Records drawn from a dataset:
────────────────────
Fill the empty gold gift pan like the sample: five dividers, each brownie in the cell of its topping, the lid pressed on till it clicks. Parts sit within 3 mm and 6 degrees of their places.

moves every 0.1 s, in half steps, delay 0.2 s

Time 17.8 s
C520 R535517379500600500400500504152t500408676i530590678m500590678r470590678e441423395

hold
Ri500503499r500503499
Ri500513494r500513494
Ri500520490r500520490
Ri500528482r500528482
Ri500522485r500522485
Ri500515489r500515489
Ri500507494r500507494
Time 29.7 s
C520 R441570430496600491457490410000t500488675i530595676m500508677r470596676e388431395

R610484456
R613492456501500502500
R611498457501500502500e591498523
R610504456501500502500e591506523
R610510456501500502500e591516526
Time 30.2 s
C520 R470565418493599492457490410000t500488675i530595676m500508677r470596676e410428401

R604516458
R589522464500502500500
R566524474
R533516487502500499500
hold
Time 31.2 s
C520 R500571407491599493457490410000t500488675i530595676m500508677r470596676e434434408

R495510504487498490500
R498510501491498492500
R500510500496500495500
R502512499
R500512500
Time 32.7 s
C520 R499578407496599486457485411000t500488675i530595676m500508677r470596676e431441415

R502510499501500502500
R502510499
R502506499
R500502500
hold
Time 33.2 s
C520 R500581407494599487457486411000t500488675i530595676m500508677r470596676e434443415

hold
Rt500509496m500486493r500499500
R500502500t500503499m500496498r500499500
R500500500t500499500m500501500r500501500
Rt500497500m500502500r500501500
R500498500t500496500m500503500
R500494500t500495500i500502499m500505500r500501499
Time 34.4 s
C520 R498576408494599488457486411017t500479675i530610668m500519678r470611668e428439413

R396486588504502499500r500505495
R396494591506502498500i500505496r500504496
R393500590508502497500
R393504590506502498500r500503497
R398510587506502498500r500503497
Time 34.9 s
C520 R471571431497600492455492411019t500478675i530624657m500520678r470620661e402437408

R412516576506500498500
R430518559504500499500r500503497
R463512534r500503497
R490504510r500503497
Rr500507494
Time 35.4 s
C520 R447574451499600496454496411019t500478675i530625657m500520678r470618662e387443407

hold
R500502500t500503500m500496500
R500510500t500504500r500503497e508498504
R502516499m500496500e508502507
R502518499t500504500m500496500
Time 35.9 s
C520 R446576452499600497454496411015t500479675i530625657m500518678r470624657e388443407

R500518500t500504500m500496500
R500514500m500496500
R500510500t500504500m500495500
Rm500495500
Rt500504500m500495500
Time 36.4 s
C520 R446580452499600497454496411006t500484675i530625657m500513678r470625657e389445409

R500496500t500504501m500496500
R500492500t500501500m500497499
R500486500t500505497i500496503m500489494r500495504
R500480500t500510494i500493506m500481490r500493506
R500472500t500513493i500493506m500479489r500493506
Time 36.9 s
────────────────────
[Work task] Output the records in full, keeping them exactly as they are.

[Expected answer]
Fill the empty gold gift pan like the sample: five dividers, each brownie in the cell of its topping, the lid pressed on till it clicks. Parts sit within 3 mm and 6 degrees of their places.

moves every 0.1 s, in half steps, delay 0.2 s

Time 17.8 s
C520 R535517379500600500400500504152t500408676i530590678m500590678r470590678e441423395

hold
Ri500503499r500503499
Ri500513494r500513494
Ri500520490r500520490
Ri500528482r500528482
Ri500522485r500522485
Ri500515489r500515489
Ri500507494r500507494
Time 29.7 s
C520 R441570430496600491457490410000t500488675i530595676m500508677r470596676e388431395

R610484456
R613492456501500502500
R611498457501500502500e591498523
R610504456501500502500e591506523
R610510456501500502500e591516526
Time 30.2 s
C520 R470565418493599492457490410000t500488675i530595676m500508677r470596676e410428401

R604516458
R589522464500502500500
R566524474
R533516487502500499500
hold
Time 31.2 s
C520 R500571407491599493457490410000t500488675i530595676m500508677r470596676e434434408

R495510504487498490500
R498510501491498492500
R500510500496500495500
R502512499
R500512500
Time 32.7 s
C520 R499578407496599486457485411000t500488675i530595676m500508677r470596676e431441415

R502510499501500502500
R502510499
R502506499
R500502500
hold
Time 33.2 s
C520 R500581407494599487457486411000t500488675i530595676m500508677r470596676e434443415

hold
Rt500509496m500486493r500499500
R500502500t500503499m500496498r500499500
R500500500t500499500m500501500r500501500
Rt500497500m500502500r500501500
R500498500t500496500m500503500
R500494500t500495500i500502499m500505500r500501499
Time 34.4 s
C520 R498576408494599488457486411017t500479675i530610668m500519678r470611668e428439413

R396486588504502499500r500505495
R396494591506502498500i500505496r500504496
R393500590508502497500
R393504590506502498500r500503497
R398510587506502498500r500503497
Time 34.9 s
C520 R471571431497600492455492411019t500478675i530624657m500520678r470620661e402437408

R412516576506500498500
R430518559504500499500r500503497
R463512534r500503497
R490504510r500503497
Rr500507494
Time 35.4 s
C520 R447574451499600496454496411019t500478675i530625657m500520678r470618662e387443407

hold
R500502500t500503500m500496500
R500510500t500504500r500503497e508498504
R502516499m500496500e508502507
R502518499t500504500m500496500
Time 35.9 s
C520 R446576452499600497454496411015t500479675i530625657m500518678r470624657e388443407

R500518500t500504500m500496500
R500514500m500496500
R500510500t500504500m500495500
Rm500495500
Rt500504500m500495500
Time 36.4 s
C520 R446580452499600497454496411006t500484675i530625657m500513678r470625657e389445409

R500496500t500504501m500496500
R500492500t500501500m500497499
R500486500t500505497i500496503m500489494r500495504
R500480500t500510494i500493506m500481490r500493506
R500472500t500513493i500493506m500479489r500493506
Time 36.9 s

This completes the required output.